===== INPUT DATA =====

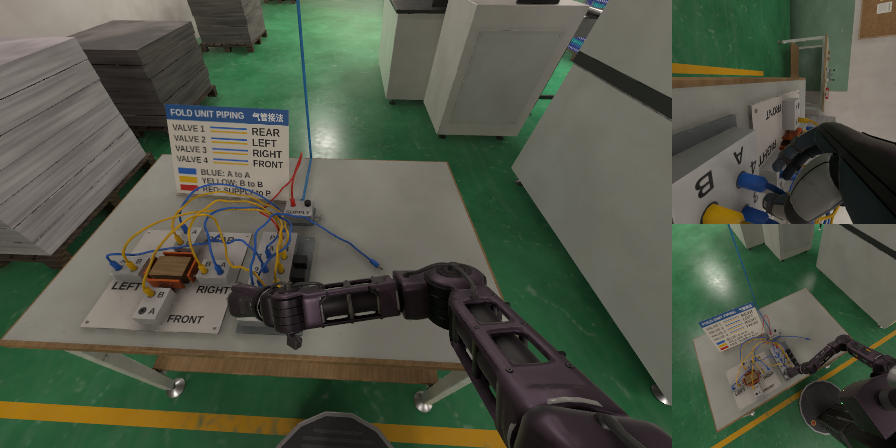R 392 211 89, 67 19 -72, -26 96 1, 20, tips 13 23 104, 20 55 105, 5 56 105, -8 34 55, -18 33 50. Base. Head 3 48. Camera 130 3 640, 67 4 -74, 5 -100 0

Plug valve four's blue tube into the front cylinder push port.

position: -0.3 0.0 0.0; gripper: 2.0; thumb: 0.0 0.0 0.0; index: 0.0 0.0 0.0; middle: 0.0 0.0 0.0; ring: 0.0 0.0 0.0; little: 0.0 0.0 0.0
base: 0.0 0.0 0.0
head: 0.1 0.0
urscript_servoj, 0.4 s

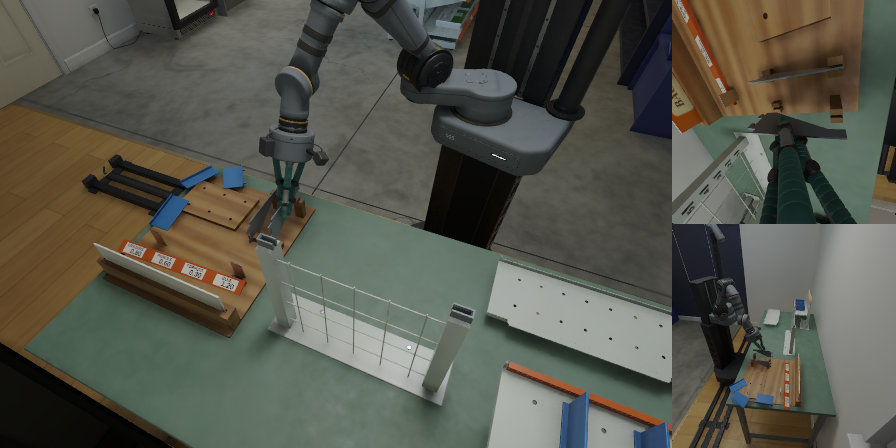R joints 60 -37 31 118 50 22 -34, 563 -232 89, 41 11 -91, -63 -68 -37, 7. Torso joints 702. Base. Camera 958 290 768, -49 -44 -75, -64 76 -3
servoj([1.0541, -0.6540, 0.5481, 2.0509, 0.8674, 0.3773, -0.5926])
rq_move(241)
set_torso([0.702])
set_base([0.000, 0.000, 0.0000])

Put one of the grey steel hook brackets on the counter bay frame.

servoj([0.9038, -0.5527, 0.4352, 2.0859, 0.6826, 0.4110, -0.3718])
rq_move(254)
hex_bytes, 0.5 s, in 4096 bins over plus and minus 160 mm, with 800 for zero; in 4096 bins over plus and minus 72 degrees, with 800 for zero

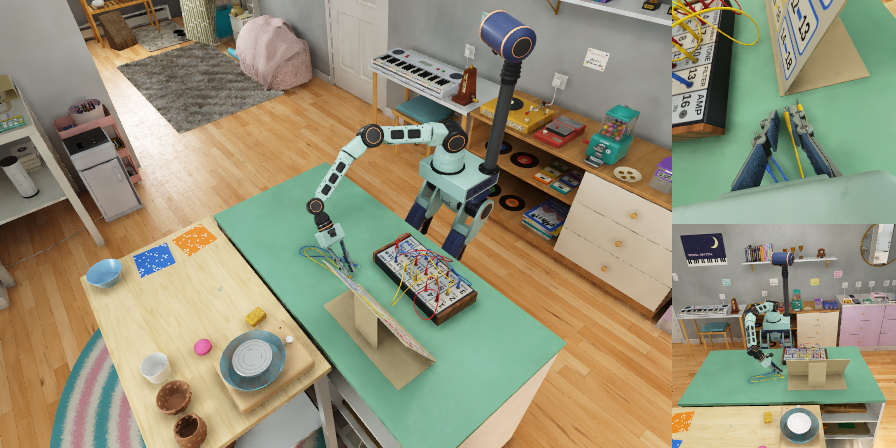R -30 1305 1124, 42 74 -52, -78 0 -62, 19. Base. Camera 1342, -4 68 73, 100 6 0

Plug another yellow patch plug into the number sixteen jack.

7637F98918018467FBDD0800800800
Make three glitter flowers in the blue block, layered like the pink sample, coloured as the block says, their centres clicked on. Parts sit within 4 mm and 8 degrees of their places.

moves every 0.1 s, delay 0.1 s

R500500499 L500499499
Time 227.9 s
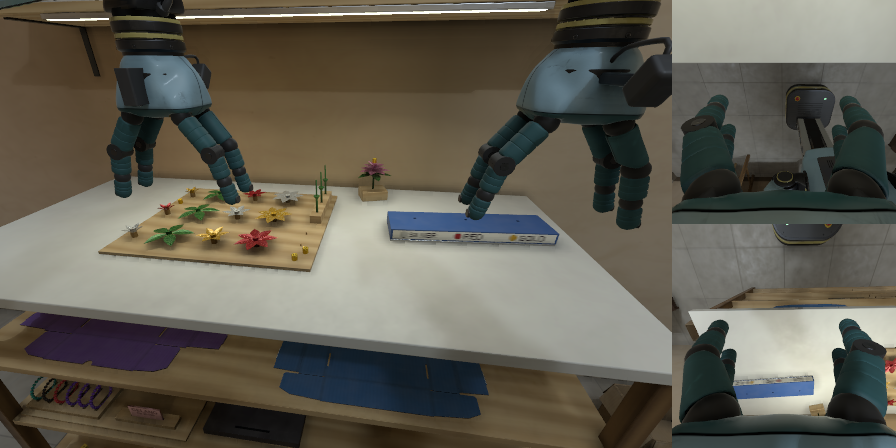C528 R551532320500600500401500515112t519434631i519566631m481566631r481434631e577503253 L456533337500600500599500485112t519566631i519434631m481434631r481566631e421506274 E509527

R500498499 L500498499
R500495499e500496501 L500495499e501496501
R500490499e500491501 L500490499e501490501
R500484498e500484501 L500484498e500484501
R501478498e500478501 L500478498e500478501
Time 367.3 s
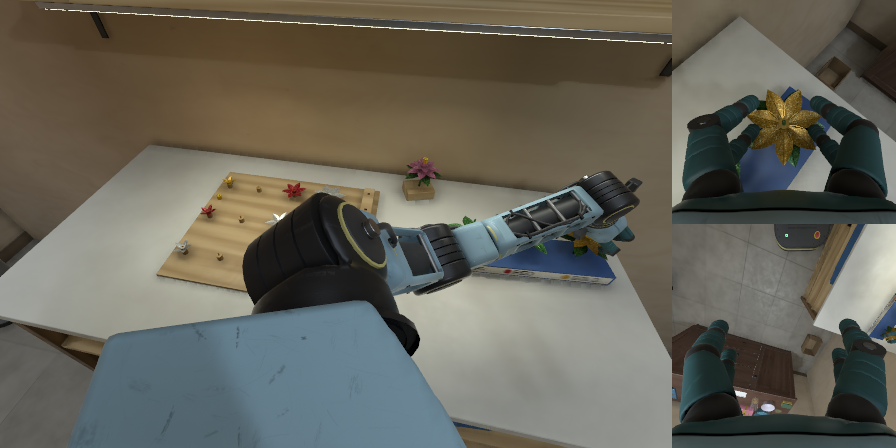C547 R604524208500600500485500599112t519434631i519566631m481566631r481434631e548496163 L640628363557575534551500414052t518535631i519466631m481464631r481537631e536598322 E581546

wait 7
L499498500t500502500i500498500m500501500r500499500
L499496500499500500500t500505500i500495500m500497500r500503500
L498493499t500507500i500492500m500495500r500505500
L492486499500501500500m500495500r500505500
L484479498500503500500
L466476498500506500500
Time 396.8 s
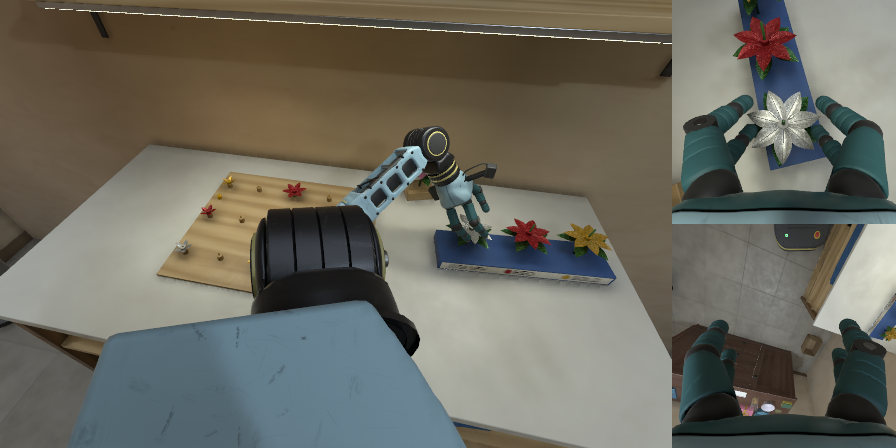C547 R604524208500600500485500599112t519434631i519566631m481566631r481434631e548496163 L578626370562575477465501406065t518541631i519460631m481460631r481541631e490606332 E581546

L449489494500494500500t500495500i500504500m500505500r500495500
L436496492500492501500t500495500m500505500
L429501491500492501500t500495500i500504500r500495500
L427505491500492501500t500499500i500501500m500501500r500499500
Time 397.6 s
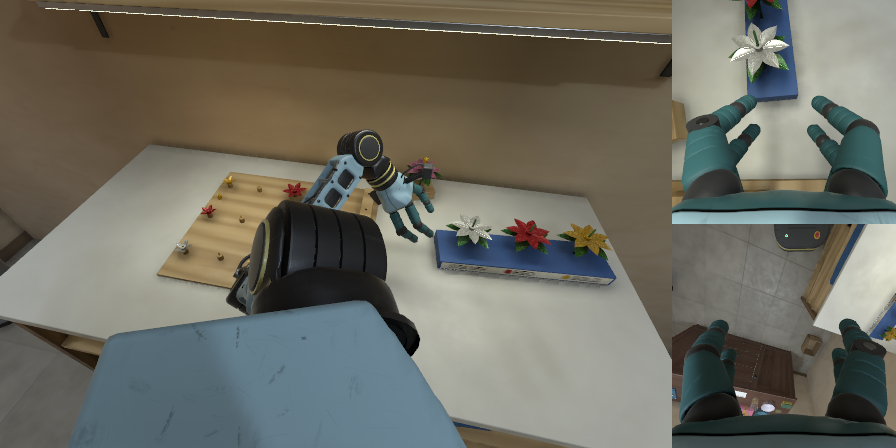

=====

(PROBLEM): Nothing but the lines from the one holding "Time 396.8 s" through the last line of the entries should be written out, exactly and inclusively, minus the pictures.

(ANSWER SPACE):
Time 396.8 s
C547 R604524208500600500485500599112t519434631i519566631m481566631r481434631e548496163 L578626370562575477465501406065t518541631i519460631m481460631r481541631e490606332 E581546

L449489494500494500500t500495500i500504500m500505500r500495500
L436496492500492501500t500495500m500505500
L429501491500492501500t500495500i500504500r500495500
L427505491500492501500t500499500i500501500m500501500r500499500
Time 397.6 s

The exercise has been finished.